Noch ein Blick auf den Wirtschaftsplan der "Wasserversorgung Hülben". Hier fuchst den Kämmerer der hohe Wasserverlust. Um die 18 Prozent dürften es sein, denn in diesem Jahr gab es einige Wasserrohrbrüche, unlängst etwa in der Friedrichstraße. Die Wasserleitungen gehören also weiter saniert. Geplant ist das nach einer einjährigen "Verschnaufspause" dann wieder für den Haushalt im Jahr 2017. Somit rechnet Kazmaier mit einem Gewinn von 33 444 Euro für 2016. Unumgänglich sei die Erhöhung der Wassergebühren - seit 2010 sind sie gleichbleibend - ab dem Jahr 2017, spätestens 2018, gerade wegen den umfangreichen Sanierungen. Das solle aber nicht über die Maßen geschehen, warf Ganser ein.

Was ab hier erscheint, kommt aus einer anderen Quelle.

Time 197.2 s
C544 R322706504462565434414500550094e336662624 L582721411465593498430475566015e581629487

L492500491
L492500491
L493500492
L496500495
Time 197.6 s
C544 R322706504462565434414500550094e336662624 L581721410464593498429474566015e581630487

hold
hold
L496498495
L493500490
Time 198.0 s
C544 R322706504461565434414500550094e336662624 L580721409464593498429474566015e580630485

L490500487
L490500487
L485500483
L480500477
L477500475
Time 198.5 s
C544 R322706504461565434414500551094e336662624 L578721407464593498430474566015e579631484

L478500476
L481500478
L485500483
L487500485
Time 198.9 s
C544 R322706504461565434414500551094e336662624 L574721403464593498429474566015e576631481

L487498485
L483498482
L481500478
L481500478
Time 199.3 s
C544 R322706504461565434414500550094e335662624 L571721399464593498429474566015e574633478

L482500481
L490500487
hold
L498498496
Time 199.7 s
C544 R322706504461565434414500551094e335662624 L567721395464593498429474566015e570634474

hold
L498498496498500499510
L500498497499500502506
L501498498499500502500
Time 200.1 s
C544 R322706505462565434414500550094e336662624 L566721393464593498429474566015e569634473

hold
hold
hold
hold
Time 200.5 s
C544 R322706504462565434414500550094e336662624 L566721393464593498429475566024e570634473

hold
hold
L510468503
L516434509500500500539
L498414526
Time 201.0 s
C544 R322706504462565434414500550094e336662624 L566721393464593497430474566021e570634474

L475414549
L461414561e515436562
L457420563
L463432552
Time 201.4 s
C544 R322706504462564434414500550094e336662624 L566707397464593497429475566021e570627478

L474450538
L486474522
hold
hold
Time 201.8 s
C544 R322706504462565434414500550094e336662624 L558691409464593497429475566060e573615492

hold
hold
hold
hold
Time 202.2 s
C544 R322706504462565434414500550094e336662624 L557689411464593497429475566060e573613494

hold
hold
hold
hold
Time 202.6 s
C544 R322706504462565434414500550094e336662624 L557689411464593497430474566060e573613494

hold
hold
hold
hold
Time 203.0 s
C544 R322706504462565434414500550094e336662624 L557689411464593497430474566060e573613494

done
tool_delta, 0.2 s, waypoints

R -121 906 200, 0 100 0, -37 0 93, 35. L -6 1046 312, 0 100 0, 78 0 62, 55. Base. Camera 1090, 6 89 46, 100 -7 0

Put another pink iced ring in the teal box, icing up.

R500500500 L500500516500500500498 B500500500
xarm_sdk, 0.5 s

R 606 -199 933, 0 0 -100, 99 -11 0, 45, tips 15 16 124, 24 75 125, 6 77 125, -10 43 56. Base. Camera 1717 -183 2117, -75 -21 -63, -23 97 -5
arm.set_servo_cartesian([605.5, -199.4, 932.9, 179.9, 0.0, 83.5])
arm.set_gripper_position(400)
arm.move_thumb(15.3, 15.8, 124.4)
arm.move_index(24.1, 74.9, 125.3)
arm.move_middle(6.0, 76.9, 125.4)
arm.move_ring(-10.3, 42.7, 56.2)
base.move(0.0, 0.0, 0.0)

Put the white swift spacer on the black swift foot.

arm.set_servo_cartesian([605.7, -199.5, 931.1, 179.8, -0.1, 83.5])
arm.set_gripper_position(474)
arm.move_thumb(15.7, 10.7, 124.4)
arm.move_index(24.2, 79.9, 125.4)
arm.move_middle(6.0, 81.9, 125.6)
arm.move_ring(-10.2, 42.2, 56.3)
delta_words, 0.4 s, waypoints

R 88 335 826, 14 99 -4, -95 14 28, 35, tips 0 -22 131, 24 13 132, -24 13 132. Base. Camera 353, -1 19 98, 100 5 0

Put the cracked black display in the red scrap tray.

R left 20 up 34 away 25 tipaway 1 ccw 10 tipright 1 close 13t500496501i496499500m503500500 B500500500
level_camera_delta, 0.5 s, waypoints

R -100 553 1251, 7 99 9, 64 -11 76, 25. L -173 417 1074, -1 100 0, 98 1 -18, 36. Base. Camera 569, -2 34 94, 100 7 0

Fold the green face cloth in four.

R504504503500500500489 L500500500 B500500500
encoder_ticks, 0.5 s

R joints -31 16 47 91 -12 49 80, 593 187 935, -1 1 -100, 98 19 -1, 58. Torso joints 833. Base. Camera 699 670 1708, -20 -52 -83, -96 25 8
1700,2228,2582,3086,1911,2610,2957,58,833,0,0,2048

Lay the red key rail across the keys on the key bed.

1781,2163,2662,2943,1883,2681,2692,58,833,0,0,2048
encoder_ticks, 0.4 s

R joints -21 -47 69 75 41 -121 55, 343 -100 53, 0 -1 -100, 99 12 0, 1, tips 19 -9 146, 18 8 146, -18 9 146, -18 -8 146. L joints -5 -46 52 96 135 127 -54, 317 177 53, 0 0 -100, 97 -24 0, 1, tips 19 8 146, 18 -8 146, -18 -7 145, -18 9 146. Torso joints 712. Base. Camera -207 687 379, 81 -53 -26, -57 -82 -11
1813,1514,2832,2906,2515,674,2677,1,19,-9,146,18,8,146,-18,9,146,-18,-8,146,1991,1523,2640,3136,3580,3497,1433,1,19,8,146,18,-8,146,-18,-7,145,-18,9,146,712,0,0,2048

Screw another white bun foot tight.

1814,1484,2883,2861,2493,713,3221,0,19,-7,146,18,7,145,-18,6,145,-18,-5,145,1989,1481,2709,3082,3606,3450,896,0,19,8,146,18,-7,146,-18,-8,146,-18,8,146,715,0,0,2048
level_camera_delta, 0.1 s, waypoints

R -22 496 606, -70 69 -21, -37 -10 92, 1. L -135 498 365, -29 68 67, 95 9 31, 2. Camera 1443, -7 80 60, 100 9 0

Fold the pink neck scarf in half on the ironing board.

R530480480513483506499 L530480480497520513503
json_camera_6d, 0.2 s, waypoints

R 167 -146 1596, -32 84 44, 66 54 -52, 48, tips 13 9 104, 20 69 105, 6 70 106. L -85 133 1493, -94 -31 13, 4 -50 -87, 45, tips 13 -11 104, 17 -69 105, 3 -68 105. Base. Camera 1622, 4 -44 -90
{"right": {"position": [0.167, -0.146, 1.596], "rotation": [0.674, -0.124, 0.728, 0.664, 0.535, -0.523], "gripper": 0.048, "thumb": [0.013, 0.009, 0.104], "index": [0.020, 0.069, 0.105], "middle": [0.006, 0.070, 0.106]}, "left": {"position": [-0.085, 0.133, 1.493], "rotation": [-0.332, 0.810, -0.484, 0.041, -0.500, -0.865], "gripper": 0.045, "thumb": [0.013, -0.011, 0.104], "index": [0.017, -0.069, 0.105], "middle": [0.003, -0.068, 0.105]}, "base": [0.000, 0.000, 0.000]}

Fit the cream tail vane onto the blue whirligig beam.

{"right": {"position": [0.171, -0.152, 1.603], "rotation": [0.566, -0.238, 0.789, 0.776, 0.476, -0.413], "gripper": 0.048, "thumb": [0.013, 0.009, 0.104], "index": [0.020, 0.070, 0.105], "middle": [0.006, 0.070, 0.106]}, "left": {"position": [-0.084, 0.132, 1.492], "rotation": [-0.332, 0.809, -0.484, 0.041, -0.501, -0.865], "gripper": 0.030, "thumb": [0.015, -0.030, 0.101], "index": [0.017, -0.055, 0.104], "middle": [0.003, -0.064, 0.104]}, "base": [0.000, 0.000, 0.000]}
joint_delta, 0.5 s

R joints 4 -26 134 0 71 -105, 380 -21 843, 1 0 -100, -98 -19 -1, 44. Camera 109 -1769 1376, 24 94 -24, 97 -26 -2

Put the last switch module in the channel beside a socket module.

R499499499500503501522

Zur letzten Sitzung des Jahres gehört dann schließlich auch ein kurzer Rückblick aufs fast vergangene Jahr. Das wollte Ganser eigentlich mit weniger Investitionen angehen, ist aber dennoch zufrieden, schließlich sei das Jahr erfolgreich gewesen. "Wir machen schon brutal viel in Hülben, wir haben auch viele Sonderprojekte", sagte Ganser. Sein Lob ging auch an den Gemeinderat, der immer sachlich, kritisch, nie laut und nie unfair diskutiert habe.

Inzwischen empfindet auch Gemeinderat Jochen Dümmel das Gremium als Einheit, die "Neuen" hätten sich gut integriert. Sie haben zusammengehalten, obwohl schwierige Themen zu beraten waren. Zwei Themen machten dieses Jahr für ihn aus. Zum einen der Heidengraben, der über den Alltag des Gremiums hinaus gehe. Zum anderen das Thema Asyl. "Das hat uns privat und im Gremium beschäftigt und wird es weiterhin", sagte Dümmel. Die ersten Familien sind am Montag in Hülben angekommen. "Wir haben monatelang darüber gesprochen, jetzt sind sie hier", sagte Dümmel. Denen, die Zweifel hegen oder sich in ihre Ängste zurückziehen, gab er den Rat, auf die Leute zuzugehen. Denn: "Es sind Menschen hier angekommen."